Chun ping Wang Chun ping Wang - 6 months ago 20
MySQL Question

Query results with consecutive duplicates remove

Hi i want to know how to remove consecutive duplicates from a query results based on single column. In this case null means they didn't want to buy anything so they click back button. I want history of changes of items from buyer, with earliest buying info.

select item, buyer, buy_date
from item order by buy_date

item buyer buy_date
null Sam 04/24/2016
Lipstick Anna 05/31/2016
Charger Tim 06/01/2016
Charger James 06/03/2016
null Tim 06/03/2016
null James 06/04/2016
Nail Polish Sarah 06/04/2016


Here is sample of test results.

Now my new results should be

item buyer buy_date
null Sam 04/24/2016
Lipstick Anna 05/31/2016
Charger Tim 06/01/2016
null Tim 06/03/2016
Nail Polish Sarah 06/04/2016


Keep only the first of the consecutive duplicates. I am not deleting any record. I am just filtering out the results so that consecutive duplicates are remove.


  1. How would I do this in generic ANSI-SQL?

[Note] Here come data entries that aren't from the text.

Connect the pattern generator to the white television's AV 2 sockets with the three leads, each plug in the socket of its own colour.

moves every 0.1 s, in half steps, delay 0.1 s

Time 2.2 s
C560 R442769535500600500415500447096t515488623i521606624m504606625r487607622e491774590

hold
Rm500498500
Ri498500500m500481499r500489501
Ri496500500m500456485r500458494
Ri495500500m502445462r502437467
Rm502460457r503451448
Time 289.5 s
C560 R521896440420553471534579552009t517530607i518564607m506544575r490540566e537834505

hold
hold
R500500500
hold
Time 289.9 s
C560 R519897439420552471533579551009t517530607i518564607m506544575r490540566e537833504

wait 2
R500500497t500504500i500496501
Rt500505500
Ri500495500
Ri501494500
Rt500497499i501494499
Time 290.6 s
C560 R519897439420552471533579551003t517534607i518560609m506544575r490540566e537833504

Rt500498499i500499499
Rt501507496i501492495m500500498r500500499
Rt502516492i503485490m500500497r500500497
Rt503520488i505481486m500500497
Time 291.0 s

  2. If it is not possible, is there way to do it in the three major SQL vendor?


Answer

You can do this with ANSI standard window functions. One method uses lag() to get the previous item. It then sums up the number of times when the item changes and uses this information to find the first row in each group:

select r.*
from (select r.*, row_number() over (partition by grp order by date) as seqnum
      from (select r.*,
                   sum(case when prev_item = item then 0 else 1 end) over (order by buy_date) as grp
            from (select r.*, lag(item) over (order by buy_date) as prev_item
                  from results r
                 ) r
           ) r
     ) r
where seqnum = 1;

Hmmm. I overthought that one. You only need lag():

select r.*
from (select r.*, lag(item) over (order by buy_date) as prev_item
      from results r
     ) r
where prev_item is null or prev_item <> item;